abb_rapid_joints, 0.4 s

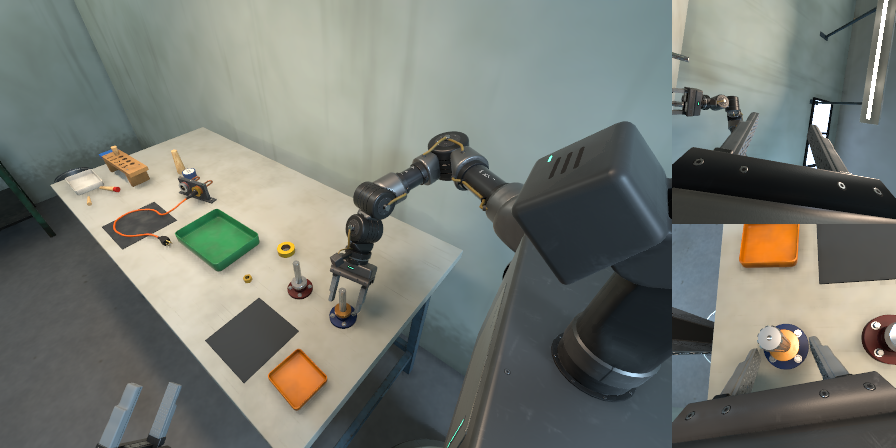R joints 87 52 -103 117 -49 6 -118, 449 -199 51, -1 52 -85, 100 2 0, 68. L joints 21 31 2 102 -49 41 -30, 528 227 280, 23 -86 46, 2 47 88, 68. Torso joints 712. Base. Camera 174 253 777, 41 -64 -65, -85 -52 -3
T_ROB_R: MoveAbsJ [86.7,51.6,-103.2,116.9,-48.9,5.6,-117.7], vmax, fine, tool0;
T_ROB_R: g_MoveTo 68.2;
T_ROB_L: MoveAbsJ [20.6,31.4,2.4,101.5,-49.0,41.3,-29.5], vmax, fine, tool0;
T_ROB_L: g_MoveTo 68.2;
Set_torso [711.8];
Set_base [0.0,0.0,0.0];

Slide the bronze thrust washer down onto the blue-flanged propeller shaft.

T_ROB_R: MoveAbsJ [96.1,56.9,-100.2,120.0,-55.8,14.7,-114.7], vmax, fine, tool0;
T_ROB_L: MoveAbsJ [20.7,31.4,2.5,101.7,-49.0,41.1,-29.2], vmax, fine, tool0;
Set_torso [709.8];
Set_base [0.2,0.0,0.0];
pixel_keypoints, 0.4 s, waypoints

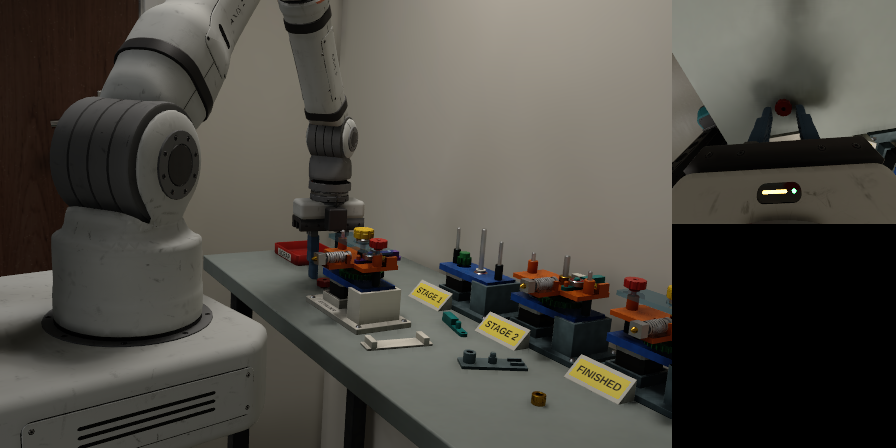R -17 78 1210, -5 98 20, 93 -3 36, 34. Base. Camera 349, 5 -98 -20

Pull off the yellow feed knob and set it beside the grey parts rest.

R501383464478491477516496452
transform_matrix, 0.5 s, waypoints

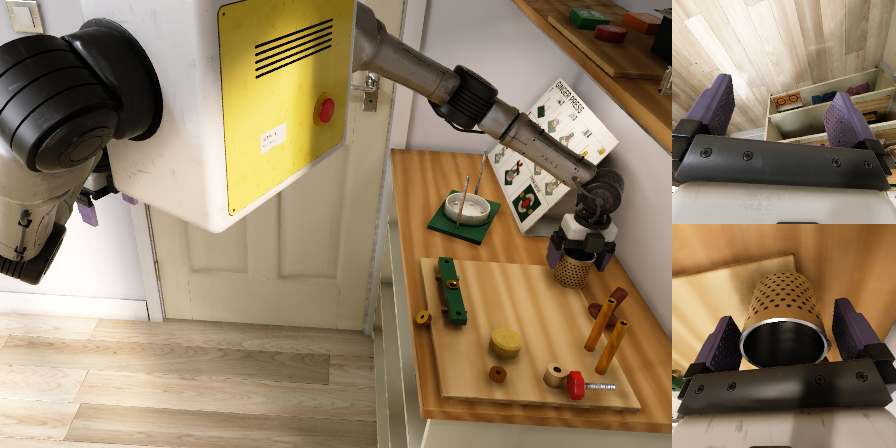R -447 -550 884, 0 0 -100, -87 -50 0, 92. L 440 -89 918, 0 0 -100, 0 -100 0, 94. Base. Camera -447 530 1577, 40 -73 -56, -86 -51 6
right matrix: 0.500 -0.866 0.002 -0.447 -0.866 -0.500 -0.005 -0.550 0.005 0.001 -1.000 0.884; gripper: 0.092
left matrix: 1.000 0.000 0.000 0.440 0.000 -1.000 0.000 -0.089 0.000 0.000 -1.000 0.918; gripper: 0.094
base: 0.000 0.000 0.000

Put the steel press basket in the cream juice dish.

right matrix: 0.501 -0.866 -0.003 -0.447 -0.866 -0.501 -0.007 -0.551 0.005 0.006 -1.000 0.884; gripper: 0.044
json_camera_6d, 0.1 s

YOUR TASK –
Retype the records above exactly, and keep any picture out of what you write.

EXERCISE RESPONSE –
abb_rapid_joints, 0.4 s

R joints 87 52 -103 117 -49 6 -118, 449 -199 51, -1 52 -85, 100 2 0, 68. L joints 21 31 2 102 -49 41 -30, 528 227 280, 23 -86 46, 2 47 88, 68. Torso joints 712. Base. Camera 174 253 777, 41 -64 -65, -85 -52 -3
T_ROB_R: MoveAbsJ [86.7,51.6,-103.2,116.9,-48.9,5.6,-117.7], vmax, fine, tool0;
T_ROB_R: g_MoveTo 68.2;
T_ROB_L: MoveAbsJ [20.6,31.4,2.4,101.5,-49.0,41.3,-29.5], vmax, fine, tool0;
T_ROB_L: g_MoveTo 68.2;
Set_torso [711.8];
Set_base [0.0,0.0,0.0];

Slide the bronze thrust washer down onto the blue-flanged propeller shaft.

T_ROB_R: MoveAbsJ [96.1,56.9,-100.2,120.0,-55.8,14.7,-114.7], vmax, fine, tool0;
T_ROB_L: MoveAbsJ [20.7,31.4,2.5,101.7,-49.0,41.1,-29.2], vmax, fine, tool0;
Set_torso [709.8];
Set_base [0.2,0.0,0.0];
pixel_keypoints, 0.4 s, waypoints

R -17 78 1210, -5 98 20, 93 -3 36, 34. Base. Camera 349, 5 -98 -20

Pull off the yellow feed knob and set it beside the grey parts rest.

R501383464478491477516496452
transform_matrix, 0.5 s, waypoints

R -447 -550 884, 0 0 -100, -87 -50 0, 92. L 440 -89 918, 0 0 -100, 0 -100 0, 94. Base. Camera -447 530 1577, 40 -73 -56, -86 -51 6
right matrix: 0.500 -0.866 0.002 -0.447 -0.866 -0.500 -0.005 -0.550 0.005 0.001 -1.000 0.884; gripper: 0.092
left matrix: 1.000 0.000 0.000 0.440 0.000 -1.000 0.000 -0.089 0.000 0.000 -1.000 0.918; gripper: 0.094
base: 0.000 0.000 0.000

Put the steel press basket in the cream juice dish.

right matrix: 0.501 -0.866 -0.003 -0.447 -0.866 -0.501 -0.007 -0.551 0.005 0.006 -1.000 0.884; gripper: 0.044
json_camera_6d, 0.1 s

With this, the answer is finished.